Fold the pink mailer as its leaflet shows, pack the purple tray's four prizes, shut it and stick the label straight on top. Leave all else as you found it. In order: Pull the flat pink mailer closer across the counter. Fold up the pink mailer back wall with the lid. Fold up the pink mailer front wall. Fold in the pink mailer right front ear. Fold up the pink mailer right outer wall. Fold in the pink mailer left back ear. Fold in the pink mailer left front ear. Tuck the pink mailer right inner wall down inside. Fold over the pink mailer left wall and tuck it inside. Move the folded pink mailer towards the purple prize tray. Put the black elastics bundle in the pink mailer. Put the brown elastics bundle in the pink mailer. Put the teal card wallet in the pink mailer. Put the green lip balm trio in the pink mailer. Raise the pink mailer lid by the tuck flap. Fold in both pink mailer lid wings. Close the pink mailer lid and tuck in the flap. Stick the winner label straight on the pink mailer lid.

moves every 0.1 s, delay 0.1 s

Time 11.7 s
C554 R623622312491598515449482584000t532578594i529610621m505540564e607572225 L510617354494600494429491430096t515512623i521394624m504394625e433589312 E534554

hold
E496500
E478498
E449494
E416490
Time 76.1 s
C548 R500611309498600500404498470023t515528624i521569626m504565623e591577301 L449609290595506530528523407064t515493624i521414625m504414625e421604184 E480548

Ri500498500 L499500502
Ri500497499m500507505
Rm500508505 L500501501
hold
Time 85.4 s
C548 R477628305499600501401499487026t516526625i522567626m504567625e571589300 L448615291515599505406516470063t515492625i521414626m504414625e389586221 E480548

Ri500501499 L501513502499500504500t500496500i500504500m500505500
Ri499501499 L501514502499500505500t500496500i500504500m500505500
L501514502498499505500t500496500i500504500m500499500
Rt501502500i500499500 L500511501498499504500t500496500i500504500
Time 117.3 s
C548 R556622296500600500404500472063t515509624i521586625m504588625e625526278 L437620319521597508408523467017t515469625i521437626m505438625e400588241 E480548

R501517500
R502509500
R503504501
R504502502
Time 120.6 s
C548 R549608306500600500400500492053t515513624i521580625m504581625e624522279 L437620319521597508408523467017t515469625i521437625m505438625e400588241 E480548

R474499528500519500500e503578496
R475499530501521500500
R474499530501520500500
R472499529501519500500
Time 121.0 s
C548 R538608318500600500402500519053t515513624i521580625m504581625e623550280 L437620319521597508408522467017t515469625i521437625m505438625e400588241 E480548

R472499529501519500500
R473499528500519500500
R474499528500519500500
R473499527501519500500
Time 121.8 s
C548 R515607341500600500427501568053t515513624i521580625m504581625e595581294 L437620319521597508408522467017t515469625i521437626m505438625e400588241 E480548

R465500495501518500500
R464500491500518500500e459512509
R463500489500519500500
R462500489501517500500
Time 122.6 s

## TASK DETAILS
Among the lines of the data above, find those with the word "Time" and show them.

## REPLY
Time 11.7 s
Time 76.1 s
Time 85.4 s
Time 117.3 s
Time 120.6 s
Time 121.0 s
Time 121.8 s
Time 122.6 s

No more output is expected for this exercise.